Which controller the most easily accessible USB debug port is. On Intel,
1 is for `00:1d.0` and 2 is for `00:1a.0` (yes, it's reversed). Refer to
<https://www.coreboot.org/EHCI_Debug_Port> for more info.

If you are able to use EHCI debug without setting the HCD index manually,
this is correct.

### `BOARD_ROMSIZE_KB_2048`

This parameter refers to the total size of the flash chips coreboot will be in.
This value must be correct for S3 resume to work properly. This parameter also
defines the size of the generated coreboot image, but that is not a major issue
since tools like `dd` can be used to cut fragments of a coreboot image to flash
on smaller chips.

This should be detected automatically, but it may not be detected properly in
some cases. If it was not detected, put the correct total size here to serve
as a sane default when configuring coreboot.

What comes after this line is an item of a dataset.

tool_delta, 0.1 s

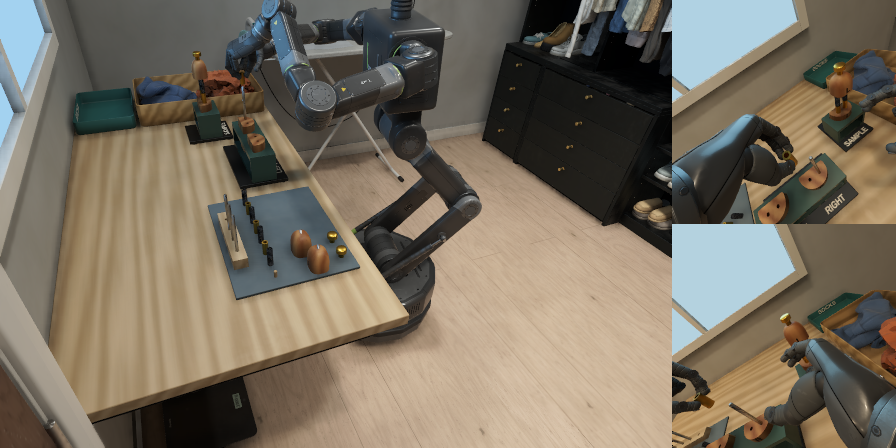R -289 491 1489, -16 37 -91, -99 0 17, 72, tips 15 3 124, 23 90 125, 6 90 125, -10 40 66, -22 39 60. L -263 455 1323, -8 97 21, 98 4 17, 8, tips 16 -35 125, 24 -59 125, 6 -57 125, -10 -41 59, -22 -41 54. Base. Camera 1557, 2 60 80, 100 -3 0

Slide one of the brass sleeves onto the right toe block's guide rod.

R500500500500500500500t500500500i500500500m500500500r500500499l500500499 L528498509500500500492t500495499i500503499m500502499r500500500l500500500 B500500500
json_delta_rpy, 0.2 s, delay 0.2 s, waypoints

### `DRAM_RESET_GATE_GPIO`

When the computer is suspended to RAM (ACPI S3), the RAM reset signal must not
reach the RAM modules. Otherwise, the computer will not resume and any opened
programs will be lost. This is done by powering down a MOSFET, which disconnects
the reset signal from the RAM modules. Most manufacturers put this gate on GPIO
60 but Lenovo is known to put it on GPIO 10. If suspending and resuming works,
this value is correct. This can also be determined from the board's schematics.

## GNVS

`mainboard_fill_gnvs` sets values in GNVS, which then ACPI makes use of for
various power-related functions. Normally, there is no need to modify it
on laptops (desktops have no "lid"!) but it makes sense to proofread it.

## `gfx.ndid` and `gfx.did`

Those describe which video outputs are declared in ACPI tables.
Normally, there is no need to have these values, but if you miss some
non-standard video output, you can declare it there. Bit 31 is set to
indicate the presence of the output. Byte 1 is the type and byte 0 is
used for disambigution so that ID composed of byte 1 and 0 is unique.

Types are:
* 1 = VGA
* 2 = TV
* 3 = DVI
* 4 = LCD

## `c*_acpower` and `c*_battery`

Which mwait states to match to which ACPI levels. Normally, there is no
need to modify anything unless your device has very special power saving
requirements.

## `install_intel_vga_int15_handler`

This is used with the Intel VGA BIOS, which is not the default option.
It is more error-prone than open-source graphics initialization, so do
not bother with this until your mainboard boots. This is a function
which takes four parameters:
1.  Which type of LCD panel is connected.
2.  Panel fit.
3.  Boot display.
4.  Display type.

Refer to `src/drivers/intel/gma/int15.h` to see which values can be used.
For desktops, there is no LCD panel directly connected to the Intel GPU,
so the first parameter should be `GMA_INT15_ACTIVE_LFP_NONE`. On other
mainboards, it depends.

## CMOS options

Due to the poor state of CMOS support in coreboot, autoport does not
support it and this probably won't change until the format in the tree
improves. If you really care about CMOS options:

* Create files `cmos.layout` and `cmos.default`
* Enable `HAVE_OPTION_TABLE` and `HAVE_CMOS_DEFAULT` in `Kconfig`

## EC (lenovo)

You need to set `has_keyboard_backlight` (backlit keyboard like X230),
`has_power_management_beeps` (optional beeps when e.g. plugging the cord
in) and `has_uwb` (third MiniPCIe slot) in accordance to functions available
on your machine

In rare cases autoport is unable to detect GPE. You can detect it from
dmesg or ACPI tables. Look for line in dmesg like

	ACPI: EC: GPE = 0x11, I/O: command/status = 0x66, data = 0x62

This means that GPE is `0x11` in ACPI notation. This is the correct
value for `THINKPAD_EC_GPE`. To get the correct value for `GPE_EC_SCI`
you need to substract `0x10`, so value for it is `1`.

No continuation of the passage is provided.